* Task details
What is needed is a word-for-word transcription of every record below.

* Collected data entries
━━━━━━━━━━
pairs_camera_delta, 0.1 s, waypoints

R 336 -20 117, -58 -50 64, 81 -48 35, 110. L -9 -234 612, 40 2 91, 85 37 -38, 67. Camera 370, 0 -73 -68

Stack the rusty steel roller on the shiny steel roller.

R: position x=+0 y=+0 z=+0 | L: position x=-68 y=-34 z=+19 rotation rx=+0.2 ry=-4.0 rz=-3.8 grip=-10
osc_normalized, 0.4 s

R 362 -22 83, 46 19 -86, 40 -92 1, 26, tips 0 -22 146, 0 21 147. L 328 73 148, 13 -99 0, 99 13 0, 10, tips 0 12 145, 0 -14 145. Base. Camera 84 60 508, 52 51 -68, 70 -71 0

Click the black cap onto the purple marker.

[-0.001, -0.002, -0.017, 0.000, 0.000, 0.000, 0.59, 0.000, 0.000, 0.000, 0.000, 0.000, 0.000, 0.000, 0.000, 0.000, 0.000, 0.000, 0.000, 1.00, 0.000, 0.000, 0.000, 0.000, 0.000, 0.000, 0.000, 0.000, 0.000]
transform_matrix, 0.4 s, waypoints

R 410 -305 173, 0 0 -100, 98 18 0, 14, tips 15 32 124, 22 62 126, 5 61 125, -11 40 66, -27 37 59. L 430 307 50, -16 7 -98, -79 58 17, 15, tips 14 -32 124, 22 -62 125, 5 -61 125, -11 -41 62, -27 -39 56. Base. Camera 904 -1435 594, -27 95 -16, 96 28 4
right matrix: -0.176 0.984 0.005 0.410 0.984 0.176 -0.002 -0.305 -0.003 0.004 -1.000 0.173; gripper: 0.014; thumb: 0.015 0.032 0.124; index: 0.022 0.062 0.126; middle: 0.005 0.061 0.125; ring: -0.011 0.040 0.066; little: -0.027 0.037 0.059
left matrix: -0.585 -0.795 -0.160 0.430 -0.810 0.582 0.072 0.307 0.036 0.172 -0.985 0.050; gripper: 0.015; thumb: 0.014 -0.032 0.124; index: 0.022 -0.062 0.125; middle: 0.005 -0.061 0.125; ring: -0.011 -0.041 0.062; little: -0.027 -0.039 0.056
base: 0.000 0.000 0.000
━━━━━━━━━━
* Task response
pairs_camera_delta, 0.1 s, waypoints

R 336 -20 117, -58 -50 64, 81 -48 35, 110. L -9 -234 612, 40 2 91, 85 37 -38, 67. Camera 370, 0 -73 -68

Stack the rusty steel roller on the shiny steel roller.

R: position x=+0 y=+0 z=+0 | L: position x=-68 y=-34 z=+19 rotation rx=+0.2 ry=-4.0 rz=-3.8 grip=-10
osc_normalized, 0.4 s

R 362 -22 83, 46 19 -86, 40 -92 1, 26, tips 0 -22 146, 0 21 147. L 328 73 148, 13 -99 0, 99 13 0, 10, tips 0 12 145, 0 -14 145. Base. Camera 84 60 508, 52 51 -68, 70 -71 0

Click the black cap onto the purple marker.

[-0.001, -0.002, -0.017, 0.000, 0.000, 0.000, 0.59, 0.000, 0.000, 0.000, 0.000, 0.000, 0.000, 0.000, 0.000, 0.000, 0.000, 0.000, 0.000, 1.00, 0.000, 0.000, 0.000, 0.000, 0.000, 0.000, 0.000, 0.000, 0.000]
transform_matrix, 0.4 s, waypoints

R 410 -305 173, 0 0 -100, 98 18 0, 14, tips 15 32 124, 22 62 126, 5 61 125, -11 40 66, -27 37 59. L 430 307 50, -16 7 -98, -79 58 17, 15, tips 14 -32 124, 22 -62 125, 5 -61 125, -11 -41 62, -27 -39 56. Base. Camera 904 -1435 594, -27 95 -16, 96 28 4
right matrix: -0.176 0.984 0.005 0.410 0.984 0.176 -0.002 -0.305 -0.003 0.004 -1.000 0.173; gripper: 0.014; thumb: 0.015 0.032 0.124; index: 0.022 0.062 0.126; middle: 0.005 0.061 0.125; ring: -0.011 0.040 0.066; little: -0.027 0.037 0.059
left matrix: -0.585 -0.795 -0.160 0.430 -0.810 0.582 0.072 0.307 0.036 0.172 -0.985 0.050; gripper: 0.015; thumb: 0.014 -0.032 0.124; index: 0.022 -0.062 0.125; middle: 0.005 -0.061 0.125; ring: -0.011 -0.041 0.062; little: -0.027 -0.039 0.056
base: 0.000 0.000 0.000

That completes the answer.